Journal of Food Measurement and Characterization, 2026 (SCI-Expanded, Scopus) identifier

  • Publication Type: Article / Article
  • Publication Date: 2026
  • Doi Number: 10.1007/s11694-026-04159-3
  • Journal Name: Journal of Food Measurement and Characterization
  • Journal Indexes: Science Citation Index Expanded (SCI-EXPANDED), Scopus, Compendex
  • Keywords: Antioxidant activity, Bioinformatics, Cichorium intybus L, Machine learning, NADES
  • Ataturk University Affiliated: Yes

Abstract

This study aimed to comprehensively evaluate the phytochemical composition, antioxidant, and antimicrobial activities plans aerial parts of Cichorium intybus L. extracts obtained using conventional solvents (dichloromethane, n-hexane, methanol, ethanol) and a natural deep eutectic solvent (NADES). Antioxidant capacity was assessed through DPPH, ABTS radical scavenging, and Fe3+/Cu2+reducing assays, while antimicrobial potential was evaluated using the microdilution method against Staphylococcus aureus, Bacillus subtilis, and Klebsiella pneumoniae. Chemical profiling of methanol and NADES extracts was performed via UHPLC-Orbitrap®-HRMS/MS, revealing that NADES extraction enriched glucuronidated flavonoids and hydroxycinnamic acids, including luteolin-7-O-glucuronide, quinic acid, and chlorogenic acid.
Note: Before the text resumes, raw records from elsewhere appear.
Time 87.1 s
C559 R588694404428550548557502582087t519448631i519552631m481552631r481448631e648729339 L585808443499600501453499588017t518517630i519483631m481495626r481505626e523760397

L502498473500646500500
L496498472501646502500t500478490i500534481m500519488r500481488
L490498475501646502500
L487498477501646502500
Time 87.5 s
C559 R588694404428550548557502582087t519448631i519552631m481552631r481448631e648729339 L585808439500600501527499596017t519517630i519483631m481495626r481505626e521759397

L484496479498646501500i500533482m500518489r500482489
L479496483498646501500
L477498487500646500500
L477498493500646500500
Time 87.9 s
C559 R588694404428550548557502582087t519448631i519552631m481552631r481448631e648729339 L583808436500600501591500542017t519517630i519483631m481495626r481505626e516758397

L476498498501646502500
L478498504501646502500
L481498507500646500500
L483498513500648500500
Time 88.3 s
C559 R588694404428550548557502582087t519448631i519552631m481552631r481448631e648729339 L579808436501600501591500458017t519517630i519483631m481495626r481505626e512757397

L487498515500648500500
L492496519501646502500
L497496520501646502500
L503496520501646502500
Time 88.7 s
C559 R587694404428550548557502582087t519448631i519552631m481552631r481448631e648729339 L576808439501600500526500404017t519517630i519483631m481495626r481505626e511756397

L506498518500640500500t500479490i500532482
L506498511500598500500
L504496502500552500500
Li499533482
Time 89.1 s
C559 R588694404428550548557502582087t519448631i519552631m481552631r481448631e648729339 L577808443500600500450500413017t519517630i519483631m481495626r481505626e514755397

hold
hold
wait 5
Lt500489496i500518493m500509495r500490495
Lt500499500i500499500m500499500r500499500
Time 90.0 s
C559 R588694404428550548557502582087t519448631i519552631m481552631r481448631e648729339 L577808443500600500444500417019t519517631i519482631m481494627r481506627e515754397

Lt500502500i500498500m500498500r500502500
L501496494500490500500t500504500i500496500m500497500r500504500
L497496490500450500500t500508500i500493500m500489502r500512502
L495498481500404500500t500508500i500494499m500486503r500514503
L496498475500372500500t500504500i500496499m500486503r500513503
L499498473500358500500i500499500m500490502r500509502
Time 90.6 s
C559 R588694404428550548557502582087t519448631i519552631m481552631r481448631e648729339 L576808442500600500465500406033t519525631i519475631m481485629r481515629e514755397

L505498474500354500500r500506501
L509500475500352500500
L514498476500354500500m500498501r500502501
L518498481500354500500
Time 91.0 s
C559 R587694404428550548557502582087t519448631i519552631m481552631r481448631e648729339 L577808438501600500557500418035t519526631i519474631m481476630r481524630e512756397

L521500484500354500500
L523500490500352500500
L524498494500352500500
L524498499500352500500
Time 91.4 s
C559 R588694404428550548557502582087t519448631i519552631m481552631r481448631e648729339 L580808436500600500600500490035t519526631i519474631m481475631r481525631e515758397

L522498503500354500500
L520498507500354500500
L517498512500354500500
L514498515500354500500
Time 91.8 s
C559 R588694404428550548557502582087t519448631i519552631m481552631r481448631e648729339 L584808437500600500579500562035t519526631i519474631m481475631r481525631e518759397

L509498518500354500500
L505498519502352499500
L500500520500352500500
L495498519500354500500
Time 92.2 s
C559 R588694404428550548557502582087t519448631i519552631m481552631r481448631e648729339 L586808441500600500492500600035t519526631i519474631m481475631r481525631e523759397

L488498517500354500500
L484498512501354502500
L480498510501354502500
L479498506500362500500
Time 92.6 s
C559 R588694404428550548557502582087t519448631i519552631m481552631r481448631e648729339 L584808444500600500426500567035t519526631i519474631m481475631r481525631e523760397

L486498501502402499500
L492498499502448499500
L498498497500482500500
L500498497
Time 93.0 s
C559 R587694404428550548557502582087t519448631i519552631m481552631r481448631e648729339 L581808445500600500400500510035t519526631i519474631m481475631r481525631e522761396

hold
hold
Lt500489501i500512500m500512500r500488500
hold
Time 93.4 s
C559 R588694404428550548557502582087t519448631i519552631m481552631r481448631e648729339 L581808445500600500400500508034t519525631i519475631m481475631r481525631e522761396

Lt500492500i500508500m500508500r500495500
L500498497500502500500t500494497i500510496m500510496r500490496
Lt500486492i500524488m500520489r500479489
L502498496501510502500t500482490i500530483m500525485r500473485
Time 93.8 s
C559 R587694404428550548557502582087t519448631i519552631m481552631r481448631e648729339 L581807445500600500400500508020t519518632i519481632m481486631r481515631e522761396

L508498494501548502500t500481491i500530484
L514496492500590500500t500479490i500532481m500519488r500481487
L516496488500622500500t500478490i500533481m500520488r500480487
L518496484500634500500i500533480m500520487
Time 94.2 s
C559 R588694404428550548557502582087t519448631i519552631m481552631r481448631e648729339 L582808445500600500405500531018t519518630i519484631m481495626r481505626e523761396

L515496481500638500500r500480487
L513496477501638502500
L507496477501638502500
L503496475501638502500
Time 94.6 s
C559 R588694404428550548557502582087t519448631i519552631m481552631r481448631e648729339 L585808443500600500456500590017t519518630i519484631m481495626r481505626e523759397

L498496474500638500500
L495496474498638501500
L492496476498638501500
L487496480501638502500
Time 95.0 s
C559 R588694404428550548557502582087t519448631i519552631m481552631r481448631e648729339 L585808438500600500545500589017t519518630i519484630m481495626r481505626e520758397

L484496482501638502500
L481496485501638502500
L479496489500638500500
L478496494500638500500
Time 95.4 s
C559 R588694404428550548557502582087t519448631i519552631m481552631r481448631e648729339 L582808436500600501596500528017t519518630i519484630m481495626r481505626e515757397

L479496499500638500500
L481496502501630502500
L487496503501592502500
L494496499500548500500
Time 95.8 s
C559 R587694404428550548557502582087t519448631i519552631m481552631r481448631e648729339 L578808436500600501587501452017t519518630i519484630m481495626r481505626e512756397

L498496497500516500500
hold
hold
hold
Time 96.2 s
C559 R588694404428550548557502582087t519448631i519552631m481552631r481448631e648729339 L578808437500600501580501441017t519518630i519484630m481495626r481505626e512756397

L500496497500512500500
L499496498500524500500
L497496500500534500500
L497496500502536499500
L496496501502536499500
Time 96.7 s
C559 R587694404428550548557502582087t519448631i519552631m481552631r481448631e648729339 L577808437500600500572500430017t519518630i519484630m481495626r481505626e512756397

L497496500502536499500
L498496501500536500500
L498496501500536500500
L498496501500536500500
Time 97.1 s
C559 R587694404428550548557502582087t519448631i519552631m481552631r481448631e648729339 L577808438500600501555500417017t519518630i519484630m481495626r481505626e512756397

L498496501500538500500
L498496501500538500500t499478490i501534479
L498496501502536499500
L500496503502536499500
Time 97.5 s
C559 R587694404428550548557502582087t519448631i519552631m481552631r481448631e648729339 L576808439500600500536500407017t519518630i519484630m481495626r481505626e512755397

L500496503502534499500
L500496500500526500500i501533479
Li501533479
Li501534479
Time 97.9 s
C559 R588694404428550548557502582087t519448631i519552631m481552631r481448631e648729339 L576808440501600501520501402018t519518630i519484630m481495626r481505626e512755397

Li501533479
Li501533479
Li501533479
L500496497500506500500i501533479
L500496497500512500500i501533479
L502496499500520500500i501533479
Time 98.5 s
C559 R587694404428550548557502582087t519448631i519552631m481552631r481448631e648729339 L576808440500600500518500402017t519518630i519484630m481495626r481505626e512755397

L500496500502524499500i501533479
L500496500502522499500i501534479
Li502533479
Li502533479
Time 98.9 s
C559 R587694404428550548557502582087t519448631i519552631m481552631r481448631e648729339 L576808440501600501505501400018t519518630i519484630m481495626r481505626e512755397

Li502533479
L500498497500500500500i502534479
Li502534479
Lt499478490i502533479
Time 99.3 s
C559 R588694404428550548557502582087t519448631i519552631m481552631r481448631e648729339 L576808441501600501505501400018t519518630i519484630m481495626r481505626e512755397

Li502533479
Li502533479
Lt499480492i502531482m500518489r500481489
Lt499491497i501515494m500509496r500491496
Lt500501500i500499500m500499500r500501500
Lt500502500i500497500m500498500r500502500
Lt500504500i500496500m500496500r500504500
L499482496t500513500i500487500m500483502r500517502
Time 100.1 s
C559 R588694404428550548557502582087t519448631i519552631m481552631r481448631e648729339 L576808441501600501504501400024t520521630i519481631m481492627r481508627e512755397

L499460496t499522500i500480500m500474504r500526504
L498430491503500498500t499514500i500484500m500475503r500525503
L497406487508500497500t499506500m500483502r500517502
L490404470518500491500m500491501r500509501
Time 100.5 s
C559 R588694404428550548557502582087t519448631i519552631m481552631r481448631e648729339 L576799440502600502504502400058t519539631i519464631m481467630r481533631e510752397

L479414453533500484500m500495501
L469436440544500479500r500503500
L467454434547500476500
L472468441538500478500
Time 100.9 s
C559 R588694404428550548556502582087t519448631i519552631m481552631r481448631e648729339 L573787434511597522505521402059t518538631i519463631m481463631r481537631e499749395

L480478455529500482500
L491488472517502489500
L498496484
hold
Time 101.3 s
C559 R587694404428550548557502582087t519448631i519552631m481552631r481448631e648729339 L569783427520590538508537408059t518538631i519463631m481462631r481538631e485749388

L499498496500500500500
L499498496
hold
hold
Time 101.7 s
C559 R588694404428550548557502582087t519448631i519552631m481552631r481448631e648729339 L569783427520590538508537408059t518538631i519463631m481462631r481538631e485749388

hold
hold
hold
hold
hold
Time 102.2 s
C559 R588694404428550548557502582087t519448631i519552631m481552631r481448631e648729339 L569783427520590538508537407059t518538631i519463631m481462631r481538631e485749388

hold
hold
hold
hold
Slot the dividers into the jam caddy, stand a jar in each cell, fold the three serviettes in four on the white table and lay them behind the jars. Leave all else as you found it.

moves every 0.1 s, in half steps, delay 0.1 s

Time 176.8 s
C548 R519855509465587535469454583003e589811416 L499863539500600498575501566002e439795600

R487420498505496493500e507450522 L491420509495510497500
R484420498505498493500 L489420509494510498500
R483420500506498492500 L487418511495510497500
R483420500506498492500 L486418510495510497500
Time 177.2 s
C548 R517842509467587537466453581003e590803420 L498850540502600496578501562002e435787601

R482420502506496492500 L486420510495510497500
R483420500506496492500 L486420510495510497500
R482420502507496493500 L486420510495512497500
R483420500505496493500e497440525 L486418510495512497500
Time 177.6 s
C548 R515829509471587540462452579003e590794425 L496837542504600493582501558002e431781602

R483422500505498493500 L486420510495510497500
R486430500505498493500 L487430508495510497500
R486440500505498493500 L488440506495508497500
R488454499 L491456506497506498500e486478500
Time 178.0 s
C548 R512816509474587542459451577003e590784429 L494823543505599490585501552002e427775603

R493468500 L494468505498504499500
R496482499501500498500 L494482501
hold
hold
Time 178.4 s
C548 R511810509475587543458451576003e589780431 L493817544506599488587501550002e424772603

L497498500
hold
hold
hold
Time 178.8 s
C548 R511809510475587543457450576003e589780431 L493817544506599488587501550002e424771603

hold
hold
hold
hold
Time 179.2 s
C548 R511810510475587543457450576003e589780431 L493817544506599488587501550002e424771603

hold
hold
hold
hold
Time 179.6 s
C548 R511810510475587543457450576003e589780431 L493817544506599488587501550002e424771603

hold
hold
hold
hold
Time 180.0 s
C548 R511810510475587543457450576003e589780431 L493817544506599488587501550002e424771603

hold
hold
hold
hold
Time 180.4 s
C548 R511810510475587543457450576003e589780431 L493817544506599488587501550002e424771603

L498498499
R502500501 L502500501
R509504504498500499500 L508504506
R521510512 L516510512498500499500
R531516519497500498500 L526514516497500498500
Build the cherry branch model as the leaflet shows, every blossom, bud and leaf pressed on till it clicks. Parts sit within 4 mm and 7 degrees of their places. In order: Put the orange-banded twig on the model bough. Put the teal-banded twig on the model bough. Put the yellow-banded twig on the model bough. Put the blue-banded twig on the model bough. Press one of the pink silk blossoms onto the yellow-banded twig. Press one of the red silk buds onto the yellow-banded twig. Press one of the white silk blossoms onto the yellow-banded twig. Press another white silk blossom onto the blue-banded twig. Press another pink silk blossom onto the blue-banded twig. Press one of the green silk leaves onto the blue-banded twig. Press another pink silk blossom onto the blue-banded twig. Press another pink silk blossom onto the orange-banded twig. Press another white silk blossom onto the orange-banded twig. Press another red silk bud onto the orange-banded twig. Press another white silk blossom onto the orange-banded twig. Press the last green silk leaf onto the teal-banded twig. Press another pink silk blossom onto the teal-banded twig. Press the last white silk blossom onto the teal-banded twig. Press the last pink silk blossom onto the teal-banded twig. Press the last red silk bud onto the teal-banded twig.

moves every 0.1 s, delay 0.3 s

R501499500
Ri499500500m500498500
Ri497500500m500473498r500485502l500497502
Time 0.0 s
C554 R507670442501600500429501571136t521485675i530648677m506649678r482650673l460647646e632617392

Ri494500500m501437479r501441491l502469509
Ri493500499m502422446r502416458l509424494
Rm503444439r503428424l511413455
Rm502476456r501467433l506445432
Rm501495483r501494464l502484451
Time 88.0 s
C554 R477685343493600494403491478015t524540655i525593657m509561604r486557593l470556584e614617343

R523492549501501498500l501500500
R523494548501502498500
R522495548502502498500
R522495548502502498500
Chemometric approaches (principal component analysis and heatmap clustering) confirmed distinct metabolite enrichment patterns between extracts. To further elucidate biological relevance, bioinformatic analyses (SwissTargetPrediction, Kyoto Encyclopedia of Genes and Genomes (KEGG), DisGeNET, and GO enrichment) suggested potential molecular targets and pathways linked to antioxidant and antimicrobial activity. Moreover, a machine learning model (Random Forest with leave-one-out cross-validation) combined with Shapley additive explanations (SHAP) identified quinic acid and flavonoid glucuronides as the most predictive determinants of antioxidant capacity, demonstrating > 92% variance explanation with minimal error (R2 = 0.9225, RMSE = 0.0219). Collectively, these integrative findings highlight NADES as a sustainable extraction medium and underscore the utility of combining chemometrics, bioinformatics, and machine learning for a systems-level understanding of plant-derived bioactive compounds.